Corn futures for December delivery lost 3½¢ to $3.85¾ a bushel overnight on the Chicago Board of Trade.

Wheat for September delivery lost 4¢ to $5.12 a bushel, while Kansas City futures lost 4¢ to $4.22 a bushel.

Soybean futures for November delivery rose ¾¢ to $9.37½ a bushel. Soy meal fell 40¢ to $303.50 a short ton, while soybean oil added 0.36¢ to 31.39¢ a pound.


2. Money Manager Raise Bearish Bets in Corn, Reduce Bullishness in Soybeans

Money managers increased their net-short positions, or bets on lower prices, on corn and reduced their bullish bets on soybeans in the week that ended on October 29, according to the Commodity Futures Trading Commission.

Investors raised their net shorts in corn to 88,118 futures contracts last week, up from 75,186 contracts seven days earlier and the largest bearish position since the week that ended on October 8, the CFTC said in a report.

Speculators reduced their net-long positions, or bets on higher prices, to 65,849 soybean futures contracts, down from 67,172 contracts a week earlier, the agency said.

They may be less more bearish corn and less bullish soybeans as the harvest progresses, though it’s slow-moving and yields are suffering due to adverse weather in parts of the U.S. Midwest.

In wheat, investors increased their net shorts in hard red winter futures to 30,433 contracts last week. That’s up from 27,077 futures contras the previous week and the largest bearish position since October 8.
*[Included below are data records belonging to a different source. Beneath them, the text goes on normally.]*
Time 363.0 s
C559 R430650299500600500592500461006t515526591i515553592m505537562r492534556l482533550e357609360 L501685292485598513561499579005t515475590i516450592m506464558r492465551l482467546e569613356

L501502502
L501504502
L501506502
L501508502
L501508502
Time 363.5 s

Money managers held a net-long position of only 7,769 soft red winter wheat futures contracts, down from 21,629 net longs the previous week, the CFTC said.

The Weekly Commitment of Traders Report from the Commodity Futures Trading Commission shows trader positions in futures markets.
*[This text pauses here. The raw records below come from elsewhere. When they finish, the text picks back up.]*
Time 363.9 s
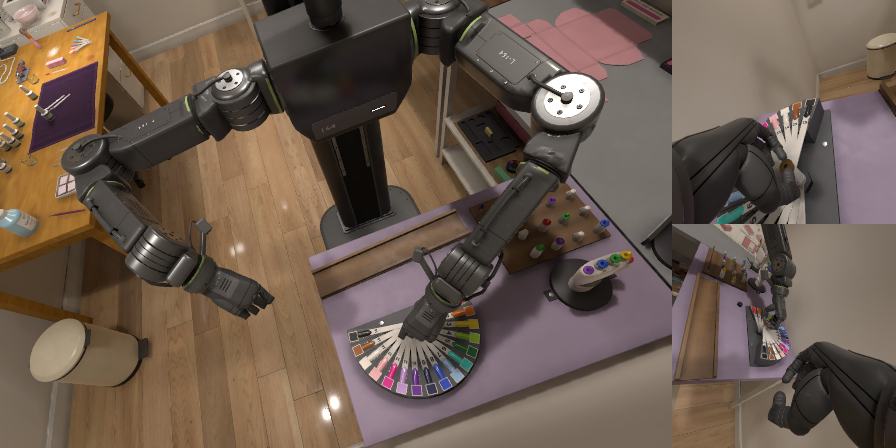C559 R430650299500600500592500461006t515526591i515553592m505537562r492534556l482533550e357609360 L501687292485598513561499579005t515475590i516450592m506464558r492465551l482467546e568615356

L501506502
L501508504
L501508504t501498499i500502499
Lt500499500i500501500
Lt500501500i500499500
The report provides positions held by commercial traders, or those using futures to hedge their physical assets; noncommercial traders, or money managers (also called large speculators); and nonreportables, or small speculators.

A net-long position indicates more traders are betting on higher prices, while a net-short position means more are betting futures will decline.


3. Light Snow May Fall in Parts of Eastern Nebraska, Fire Danger in Kansas, Oklahoma Today

Light snow may fall in parts of eastern Nebraska and western Iowa today, while flooding continues on several rivers and tributaries in the region, according to the National Weather Service.

Snowfall is expected to be light in the region with accumulations expected to be less than an inch, the NWS said in a report early this morning.

Flooding, however, continues to be a problem – as it has for much of the year – along the Missouri River and several of its tributaries.

Farther south, overly dry weather is forecast from central Kansas into northeastern Oklahoma where the danger of grass fires is high, the agency said.

“Marginally (to) very high grassland fire danger is expected this afternoon across portions of the Flint Hills,” the NWS said. “Please be mindful of outdoor burning or anything that can cause sparks.”